![Untitled (Flâneur … adrifts in … l’imaginaire de [s]on lieu) Untitled (Flâneur … adrifts in … l’imaginaire de [s]on lieu)](https://live.staticflickr.com/65535/54898040190_4a96d3248e_b.jpg)
Untitled (Flâneur … adrifts in … l’imaginaire de [s]on lieu), 2025. Pigment prints and wall paint.
Shown in ECHO DELAY REVERB : American Art, Francophone thought, Palais de Tokyo, 102225 – 021526.
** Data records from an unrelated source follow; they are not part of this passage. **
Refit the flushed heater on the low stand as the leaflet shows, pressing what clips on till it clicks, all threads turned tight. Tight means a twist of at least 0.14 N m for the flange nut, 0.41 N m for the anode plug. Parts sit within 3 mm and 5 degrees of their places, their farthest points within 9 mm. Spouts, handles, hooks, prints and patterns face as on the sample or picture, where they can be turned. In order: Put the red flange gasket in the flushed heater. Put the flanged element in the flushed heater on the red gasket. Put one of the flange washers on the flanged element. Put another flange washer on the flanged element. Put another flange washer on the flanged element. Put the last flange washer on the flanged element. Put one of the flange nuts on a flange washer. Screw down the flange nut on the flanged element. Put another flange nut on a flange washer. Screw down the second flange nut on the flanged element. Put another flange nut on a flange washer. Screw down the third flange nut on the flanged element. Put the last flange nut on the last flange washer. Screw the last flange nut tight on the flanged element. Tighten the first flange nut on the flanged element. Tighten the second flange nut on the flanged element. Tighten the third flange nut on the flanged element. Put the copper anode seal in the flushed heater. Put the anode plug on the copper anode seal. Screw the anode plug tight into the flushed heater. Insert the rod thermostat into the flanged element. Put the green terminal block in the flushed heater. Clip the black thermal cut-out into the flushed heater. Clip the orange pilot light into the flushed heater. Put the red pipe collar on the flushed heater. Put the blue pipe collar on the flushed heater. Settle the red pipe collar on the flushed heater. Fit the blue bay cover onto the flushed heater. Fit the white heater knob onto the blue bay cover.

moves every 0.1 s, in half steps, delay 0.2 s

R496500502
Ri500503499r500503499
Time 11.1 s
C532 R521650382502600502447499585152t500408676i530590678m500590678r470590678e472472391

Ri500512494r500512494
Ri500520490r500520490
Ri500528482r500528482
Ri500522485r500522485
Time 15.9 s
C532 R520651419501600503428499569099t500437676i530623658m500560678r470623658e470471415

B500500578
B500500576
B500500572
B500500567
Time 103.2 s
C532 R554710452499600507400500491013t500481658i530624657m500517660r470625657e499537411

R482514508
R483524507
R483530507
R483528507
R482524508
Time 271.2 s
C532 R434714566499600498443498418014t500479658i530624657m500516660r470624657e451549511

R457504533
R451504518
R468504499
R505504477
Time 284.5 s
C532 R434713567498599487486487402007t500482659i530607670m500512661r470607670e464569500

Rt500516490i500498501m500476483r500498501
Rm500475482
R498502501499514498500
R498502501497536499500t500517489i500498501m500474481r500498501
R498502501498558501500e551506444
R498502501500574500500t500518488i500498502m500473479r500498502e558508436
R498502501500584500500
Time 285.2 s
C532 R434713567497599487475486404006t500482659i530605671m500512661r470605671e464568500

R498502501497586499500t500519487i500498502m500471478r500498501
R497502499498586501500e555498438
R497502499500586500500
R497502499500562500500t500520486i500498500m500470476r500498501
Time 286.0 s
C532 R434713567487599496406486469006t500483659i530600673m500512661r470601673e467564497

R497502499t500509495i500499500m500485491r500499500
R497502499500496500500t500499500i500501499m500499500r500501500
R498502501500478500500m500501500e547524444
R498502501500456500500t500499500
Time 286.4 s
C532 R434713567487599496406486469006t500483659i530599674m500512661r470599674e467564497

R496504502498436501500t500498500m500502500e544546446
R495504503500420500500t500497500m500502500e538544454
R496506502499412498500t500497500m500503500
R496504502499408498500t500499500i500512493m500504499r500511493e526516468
The practice of Haitian photographer Adler Guerrier examines how geographic environments and their histories are in relation to identity formations. The series Untitled (Flâneur), begun in 1999, consists of documentation of his wanderings around the peripheral spaces of New York and Miami, his discrete silhouette at times blending into the cityscapes. Though the Baudelairian figure of the flâneur as well as the Situationist practice of the dérive are channeled here, the series also brings to mind Edouard Glissant’s reflections on the way in which the errance and movement characteristic of Caribbean history have enabled its peoples to avoid fixed and totalising identities. The nocturnal photographs from the series Wander and Errancies (2021) evoke the journeys of fugitives that not only travelled to North but also South to Florida, Mexico and Cuba. In this context, the presence of oranges—a fruit that only grows beneath a certain latitude—were symbols of promise and freedom. Images from these two series are brought together here in a new ensemble devised for the exhibition. They are complemented by a wall painting that reproduces some of the common colours used to paint family homes in South Florida, in a simple, vernacular practice through which people seek to appropriate and contribute to their environments.